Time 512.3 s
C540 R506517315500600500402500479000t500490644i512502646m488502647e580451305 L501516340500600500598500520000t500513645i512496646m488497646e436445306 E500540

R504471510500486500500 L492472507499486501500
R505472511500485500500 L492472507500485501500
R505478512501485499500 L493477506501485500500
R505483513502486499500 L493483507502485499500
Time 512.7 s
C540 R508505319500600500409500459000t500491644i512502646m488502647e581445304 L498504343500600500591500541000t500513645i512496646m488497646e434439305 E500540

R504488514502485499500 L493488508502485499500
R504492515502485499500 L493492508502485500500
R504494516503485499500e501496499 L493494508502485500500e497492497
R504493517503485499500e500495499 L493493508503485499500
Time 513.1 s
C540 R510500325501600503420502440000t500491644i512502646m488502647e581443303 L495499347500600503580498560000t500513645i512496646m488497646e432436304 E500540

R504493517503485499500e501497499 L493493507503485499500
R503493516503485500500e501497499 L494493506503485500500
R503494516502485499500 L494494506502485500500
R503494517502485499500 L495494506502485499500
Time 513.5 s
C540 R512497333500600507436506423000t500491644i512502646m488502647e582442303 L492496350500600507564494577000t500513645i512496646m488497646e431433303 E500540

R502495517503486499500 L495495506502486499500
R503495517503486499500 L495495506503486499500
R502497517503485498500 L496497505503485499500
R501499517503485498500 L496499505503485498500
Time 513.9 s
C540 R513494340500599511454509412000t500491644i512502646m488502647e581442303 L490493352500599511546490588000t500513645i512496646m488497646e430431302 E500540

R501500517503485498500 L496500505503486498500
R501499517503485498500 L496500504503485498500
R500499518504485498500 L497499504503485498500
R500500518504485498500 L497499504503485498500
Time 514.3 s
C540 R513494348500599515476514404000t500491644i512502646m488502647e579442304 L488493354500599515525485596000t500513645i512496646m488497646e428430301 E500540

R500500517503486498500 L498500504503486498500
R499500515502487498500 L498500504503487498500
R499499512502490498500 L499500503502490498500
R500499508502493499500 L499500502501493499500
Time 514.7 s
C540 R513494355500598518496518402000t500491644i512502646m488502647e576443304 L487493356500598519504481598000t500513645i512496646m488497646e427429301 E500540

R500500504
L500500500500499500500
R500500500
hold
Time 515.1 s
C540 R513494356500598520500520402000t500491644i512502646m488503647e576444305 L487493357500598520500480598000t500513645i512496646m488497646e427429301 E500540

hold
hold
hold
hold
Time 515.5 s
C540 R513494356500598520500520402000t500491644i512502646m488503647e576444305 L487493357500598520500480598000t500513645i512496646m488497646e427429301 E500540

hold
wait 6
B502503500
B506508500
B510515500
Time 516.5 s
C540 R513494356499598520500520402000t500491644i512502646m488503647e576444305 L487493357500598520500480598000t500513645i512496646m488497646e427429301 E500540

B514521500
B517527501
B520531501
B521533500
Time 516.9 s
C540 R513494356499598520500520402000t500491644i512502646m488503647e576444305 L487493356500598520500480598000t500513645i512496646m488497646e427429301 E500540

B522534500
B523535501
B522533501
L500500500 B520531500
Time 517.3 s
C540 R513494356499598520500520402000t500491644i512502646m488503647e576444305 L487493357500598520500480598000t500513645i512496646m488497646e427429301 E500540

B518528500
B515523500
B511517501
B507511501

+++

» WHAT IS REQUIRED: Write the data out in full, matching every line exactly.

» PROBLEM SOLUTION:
Time 512.3 s
C540 R506517315500600500402500479000t500490644i512502646m488502647e580451305 L501516340500600500598500520000t500513645i512496646m488497646e436445306 E500540

R504471510500486500500 L492472507499486501500
R505472511500485500500 L492472507500485501500
R505478512501485499500 L493477506501485500500
R505483513502486499500 L493483507502485499500
Time 512.7 s
C540 R508505319500600500409500459000t500491644i512502646m488502647e581445304 L498504343500600500591500541000t500513645i512496646m488497646e434439305 E500540

R504488514502485499500 L493488508502485499500
R504492515502485499500 L493492508502485500500
R504494516503485499500e501496499 L493494508502485500500e497492497
R504493517503485499500e500495499 L493493508503485499500
Time 513.1 s
C540 R510500325501600503420502440000t500491644i512502646m488502647e581443303 L495499347500600503580498560000t500513645i512496646m488497646e432436304 E500540

R504493517503485499500e501497499 L493493507503485499500
R503493516503485500500e501497499 L494493506503485500500
R503494516502485499500 L494494506502485500500
R503494517502485499500 L495494506502485499500
Time 513.5 s
C540 R512497333500600507436506423000t500491644i512502646m488502647e582442303 L492496350500600507564494577000t500513645i512496646m488497646e431433303 E500540

R502495517503486499500 L495495506502486499500
R503495517503486499500 L495495506503486499500
R502497517503485498500 L496497505503485499500
R501499517503485498500 L496499505503485498500
Time 513.9 s
C540 R513494340500599511454509412000t500491644i512502646m488502647e581442303 L490493352500599511546490588000t500513645i512496646m488497646e430431302 E500540

R501500517503485498500 L496500505503486498500
R501499517503485498500 L496500504503485498500
R500499518504485498500 L497499504503485498500
R500500518504485498500 L497499504503485498500
Time 514.3 s
C540 R513494348500599515476514404000t500491644i512502646m488502647e579442304 L488493354500599515525485596000t500513645i512496646m488497646e428430301 E500540

R500500517503486498500 L498500504503486498500
R499500515502487498500 L498500504503487498500
R499499512502490498500 L499500503502490498500
R500499508502493499500 L499500502501493499500
Time 514.7 s
C540 R513494355500598518496518402000t500491644i512502646m488502647e576443304 L487493356500598519504481598000t500513645i512496646m488497646e427429301 E500540

R500500504
L500500500500499500500
R500500500
hold
Time 515.1 s
C540 R513494356500598520500520402000t500491644i512502646m488503647e576444305 L487493357500598520500480598000t500513645i512496646m488497646e427429301 E500540

hold
hold
hold
hold
Time 515.5 s
C540 R513494356500598520500520402000t500491644i512502646m488503647e576444305 L487493357500598520500480598000t500513645i512496646m488497646e427429301 E500540

hold
wait 6
B502503500
B506508500
B510515500
Time 516.5 s
C540 R513494356499598520500520402000t500491644i512502646m488503647e576444305 L487493357500598520500480598000t500513645i512496646m488497646e427429301 E500540

B514521500
B517527501
B520531501
B521533500
Time 516.9 s
C540 R513494356499598520500520402000t500491644i512502646m488503647e576444305 L487493356500598520500480598000t500513645i512496646m488497646e427429301 E500540

B522534500
B523535501
B522533501
L500500500 B520531500
Time 517.3 s
C540 R513494356499598520500520402000t500491644i512502646m488503647e576444305 L487493357500598520500480598000t500513645i512496646m488497646e427429301 E500540

B518528500
B515523500
B511517501
B507511501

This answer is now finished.